Manuel Valls : « la gauche est désespérément morte aujourd’hui »

Pourquoi Manuel Valls sort-il ce livre ? D’abord, l’ancien Premier ministre considère que si Zemmour et ses idées se sont installés, c’est parce qu’il y a une « angoisse identitaire » bien réelle dans le pays. Or, les autres candidats peinent, à ses yeux, à riposter efficacement. Il s’est donc dit qu’il fallait leur proposer sa méthode à lui.
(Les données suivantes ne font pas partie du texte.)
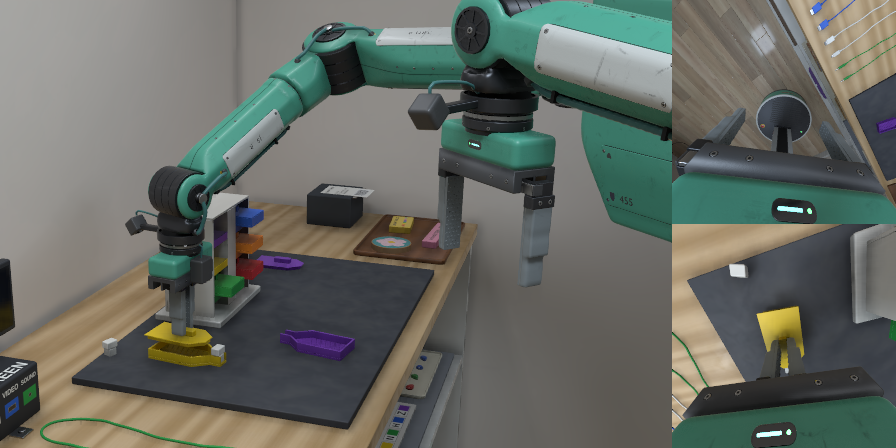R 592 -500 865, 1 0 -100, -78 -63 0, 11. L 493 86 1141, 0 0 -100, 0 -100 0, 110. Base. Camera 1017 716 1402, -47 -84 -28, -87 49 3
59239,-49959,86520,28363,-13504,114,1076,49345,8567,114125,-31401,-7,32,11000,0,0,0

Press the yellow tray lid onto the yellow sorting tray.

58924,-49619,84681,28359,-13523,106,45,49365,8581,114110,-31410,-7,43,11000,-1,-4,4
Je lui ai demandé à qui ces conseils étaient destinés, sa réponse vaut le détour : « mon message s’adresse à tous, mais surtout à ceux qui ont une chance de l’emporter, donc Emmanuel Macron ou Valérie Pécresse puisque la gauche est désespérément morte aujourd’hui ». Voilà qui a le mérite d’être clair, d’autant que l’ancien Premier ministre n’a absolument pas renoncé à servir son pays. « Je suis fait pour gouverner », confie-t-il parfois en privé. Avec ce livre, il se positionne en missile anti-Zemmour au service du camp modéré, en espérant, une fois de plus, être rappelé en première ligne. « J’ai déjà servi mon pays et si je peux le faire à nouveau je le ferai, mais je suis tellement angoissé par le débat identitaire tel qu’il est posé que peu importe » confie-t-il, « il faut qu’on le mène, qu’on le gagne et ensuite, on verra ».